На задней стене, на полосатом фоне дощатых планок с отсыревшей шелухой зеленой масляной краски Шацило разглядел большие, по два метра в высоту, советские плакаты. Девушка и парень в белых джемперах, с розовыми младенческими лицами, оба атлетического ширококостного сложения, взирали вперед и вверх, под ними росла ядреная, мичуринская, не иначе, пшеница, за спинами стоял комбайн. Был еще космонавт, одинаково похожий на Гагарина и на Марлона Брандо, в большом шлеме, который наблюдал за стартом маленькой треугольной ракеты (видимо, боевой) с огромным шлейфом пламени. И какой-то чиновник с усиками, в длиннополом пиджаке, предупреждал, подняв руку: Советские правоохранительные органы стоят на страже интересов трудящихся масс! Да, это он, Шацило, был этим стражем. Он всю жизнь вкалывал, глотал пыль и спертый воздух тесных кабинетов, терял здоровье и нервы в общении с уголовным отребьем, спасал чьи-то жизни и восстанавливал законность. Он так много делал для страны — а страна забыла о нем, сделав его жалким стариком с нищенской пенсией...

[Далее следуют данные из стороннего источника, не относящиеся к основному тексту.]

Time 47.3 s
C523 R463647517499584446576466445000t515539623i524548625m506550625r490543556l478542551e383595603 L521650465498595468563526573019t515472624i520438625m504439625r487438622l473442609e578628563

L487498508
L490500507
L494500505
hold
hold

Он не раскис, он посуровел. Поплевал на ладони, подражая какому-то киногерою, крепко взялся за черенок лопаты. Разгреб мусор, чтобы чистая земля и захороненная плоть не смешались с ним, и начал копать. Обозначил канавкой фронт работ: полукруг земли, метра в три диаметром, примыкавший к фундаменту. И пошло дело, вскипели и лопнули первые пузыри мозолей на его пухлых белых ладошках, летела прочь неподатливая, плотная и путанная корнями, камешками земля. Он снял пласт чернозема, пробился сквозь тугую, как пластилин, глину, добрался до рыхлого, с песочком, суглинка... Шацило не мог вспомнить, когда в последний раз вот так, всерьез, брал в руки лопату. Он наслаждался копанием, почти забылся, боль в руках и в спине ему не мешала. Он мечтал, что вскоре бросит все, будет жить в деревне: а там нужно копать огородик, разводить свиней, кроликов, по вечерам на околице толковать с соседскими мужиками. И дышать травным, здоровым воздухом, глядеть на садящееся в лесок солнышко, а пастух заводит в деревушку стадо, и коровы с мычанием спешат по родным стойлам... может, и сам коровку заведет, ведь силы и интереса к жизни у него еще в достатке!

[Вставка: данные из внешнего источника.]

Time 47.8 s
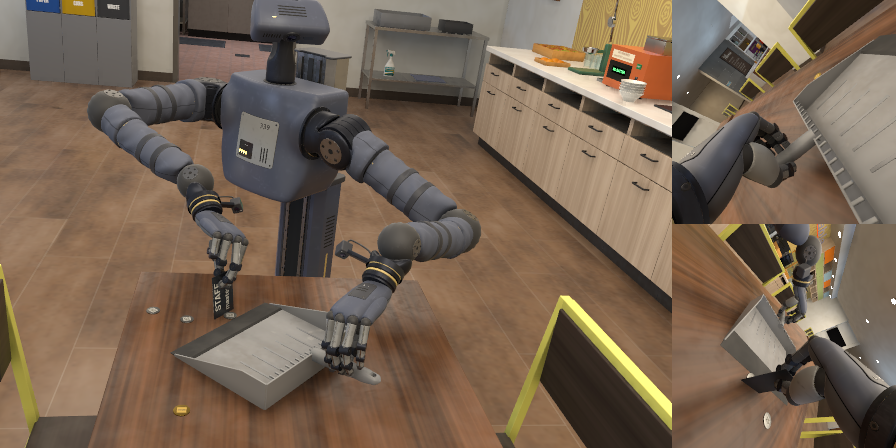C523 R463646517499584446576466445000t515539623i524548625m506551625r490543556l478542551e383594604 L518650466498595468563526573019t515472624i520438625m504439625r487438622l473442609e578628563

Старый священник проснулся снова, продрыхнув часа три, лежа ничком на лавке. Оторвал опухшее лицо от досок, сел, вспоминая, где он и почему. А когда вспомнил пьянку, разговоры с Шацило, ощутил, что мир вокруг неуловимо и окончательно переменился. Трещала, как сухая деревяшка под дрелью, его головушка. Стреляло в левом ухе, наверно, ветром продуло, пока спал. Но ему было так плохо, беспокойно, что старик догадался — не в похмелье причина.
Вспомнил свою оплошность — брякнул следователю, что девки в сквере закопаны. Священник с некоторой надеждой огляделся, но пьяных сотоварищей не обнаружил. Было пусто и темно. С треском рвались в небо оголяющиеся ветки дубов и кленов. Ветер гнал по земле листву. Густой пар, наподобие тумана, колыхался в скопище кустов, в рядах дрожащих ярко-зеленых елочек вдоль аллеи. Серые дорожки пара тянулись к горящему фонарю, там ветер их слизывал и уносил к низкому, темно-серому небу. Старик поднялся и тяжело пошел к черному чреву эстрады по асфальтовой дорожке. Обогнул ее, с замиранием в груди заметил в кустах сочащийся красный свет лампочки. Продрался к задней стенке, где бугрились кучи свежевскопанной земли. Он поднялся на земляной вал и склонился над ямой, внутренне содрогаясь, потому что именно здесь и была расположена тайная могила.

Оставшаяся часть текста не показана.